Multiphoton ionization of ammonia: Mass analysis and photoelectron spectra

Abstract

Mass and photoelectron spectra following the resonantly enhanced four-photon ionization of ammonia have been recorded. The mass spectral data show that extensive fragmentation occurs at a distinct wavelength threshold. This threshold energetically corresponds to the minimum number of photons required to reach the first excited state of the ion. The branching ratio for the various fragments (H+, H+2, N+, NH+, NH+2, NH+3) is independent of the neutral resonantly excited vibronic state, and the ratios differ from those recorded by conventional ionization techniques. Photoelectron energy measurements show that low (∼0 eV) kinetic energy electrons are produced following ionization of all but one of the resonantly excited Rydberg states investigated. The origin of these zero energy electrons is thought to be due to vibrational autoionization.

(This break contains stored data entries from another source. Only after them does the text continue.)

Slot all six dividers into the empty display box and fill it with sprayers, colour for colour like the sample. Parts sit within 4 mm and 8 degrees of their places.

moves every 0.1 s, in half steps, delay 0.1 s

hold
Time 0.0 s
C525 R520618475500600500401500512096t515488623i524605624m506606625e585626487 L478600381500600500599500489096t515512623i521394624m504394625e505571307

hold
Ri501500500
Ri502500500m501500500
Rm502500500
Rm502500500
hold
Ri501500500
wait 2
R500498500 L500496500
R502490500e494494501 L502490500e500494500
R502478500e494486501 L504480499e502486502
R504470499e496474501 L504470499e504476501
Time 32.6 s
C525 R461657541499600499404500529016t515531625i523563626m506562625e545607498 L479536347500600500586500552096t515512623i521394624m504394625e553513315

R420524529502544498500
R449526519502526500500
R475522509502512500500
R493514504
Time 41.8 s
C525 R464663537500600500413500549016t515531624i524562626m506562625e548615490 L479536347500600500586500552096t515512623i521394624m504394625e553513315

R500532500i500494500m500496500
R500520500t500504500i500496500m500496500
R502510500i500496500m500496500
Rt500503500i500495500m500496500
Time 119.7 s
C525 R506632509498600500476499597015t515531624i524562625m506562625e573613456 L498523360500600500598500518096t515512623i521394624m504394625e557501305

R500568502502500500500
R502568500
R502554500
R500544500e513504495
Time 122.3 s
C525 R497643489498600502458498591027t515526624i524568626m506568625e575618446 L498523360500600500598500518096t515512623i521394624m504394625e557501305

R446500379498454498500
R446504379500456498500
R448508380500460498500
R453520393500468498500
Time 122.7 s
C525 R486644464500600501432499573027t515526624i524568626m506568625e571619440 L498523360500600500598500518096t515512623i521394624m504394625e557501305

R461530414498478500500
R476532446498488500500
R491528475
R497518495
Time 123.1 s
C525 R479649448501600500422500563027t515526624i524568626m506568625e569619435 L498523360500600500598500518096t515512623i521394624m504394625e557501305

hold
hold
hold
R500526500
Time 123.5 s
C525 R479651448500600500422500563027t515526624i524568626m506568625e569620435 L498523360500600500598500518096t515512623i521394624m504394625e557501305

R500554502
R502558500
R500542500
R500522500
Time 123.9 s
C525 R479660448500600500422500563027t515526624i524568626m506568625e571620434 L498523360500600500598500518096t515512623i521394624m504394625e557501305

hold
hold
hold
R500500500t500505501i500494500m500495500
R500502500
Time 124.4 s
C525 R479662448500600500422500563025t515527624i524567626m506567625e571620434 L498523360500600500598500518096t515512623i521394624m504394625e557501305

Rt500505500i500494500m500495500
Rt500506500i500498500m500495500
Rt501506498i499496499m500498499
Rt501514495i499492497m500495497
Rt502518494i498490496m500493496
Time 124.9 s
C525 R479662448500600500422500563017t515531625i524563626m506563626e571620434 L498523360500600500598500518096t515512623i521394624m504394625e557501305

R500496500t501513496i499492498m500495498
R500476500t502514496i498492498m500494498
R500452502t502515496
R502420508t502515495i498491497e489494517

Internal conversion may give rise to the neutral vibronic levels responsible for the autoionization. For one excited state, higher electron energies are recorded corresponding to direct ionization. This mechanism leaves the positive ion in a single vibrational quantum state which is the same vibrational state as that of the initially excited neutral-ammonia with cross sections governed by the Franck–Condon principle. The results suggest that the fragmentation occurs entirely within the ionic manifold.